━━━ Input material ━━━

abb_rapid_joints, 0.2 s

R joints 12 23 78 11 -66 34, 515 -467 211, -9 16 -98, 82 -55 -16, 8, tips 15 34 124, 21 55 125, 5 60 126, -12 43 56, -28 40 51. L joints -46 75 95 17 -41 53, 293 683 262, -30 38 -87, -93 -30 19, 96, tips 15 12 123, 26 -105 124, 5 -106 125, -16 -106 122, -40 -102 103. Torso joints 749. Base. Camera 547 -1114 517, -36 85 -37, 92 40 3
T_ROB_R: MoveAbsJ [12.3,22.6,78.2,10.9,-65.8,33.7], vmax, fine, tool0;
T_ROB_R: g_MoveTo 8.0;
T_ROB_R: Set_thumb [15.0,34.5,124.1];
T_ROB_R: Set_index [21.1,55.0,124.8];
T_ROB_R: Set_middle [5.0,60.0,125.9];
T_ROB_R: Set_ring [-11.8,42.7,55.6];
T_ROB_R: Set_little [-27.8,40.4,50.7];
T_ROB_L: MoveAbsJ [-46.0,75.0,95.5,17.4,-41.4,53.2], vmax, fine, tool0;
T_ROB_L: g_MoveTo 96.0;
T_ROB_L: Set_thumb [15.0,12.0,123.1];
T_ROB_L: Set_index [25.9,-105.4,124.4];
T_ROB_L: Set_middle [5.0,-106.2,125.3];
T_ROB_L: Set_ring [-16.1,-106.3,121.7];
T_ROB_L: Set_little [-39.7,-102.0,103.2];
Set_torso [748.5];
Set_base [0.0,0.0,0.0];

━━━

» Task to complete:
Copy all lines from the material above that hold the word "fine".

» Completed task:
T_ROB_R: MoveAbsJ [12.3,22.6,78.2,10.9,-65.8,33.7], vmax, fine, tool0;
T_ROB_L: MoveAbsJ [-46.0,75.0,95.5,17.4,-41.4,53.2], vmax, fine, tool0;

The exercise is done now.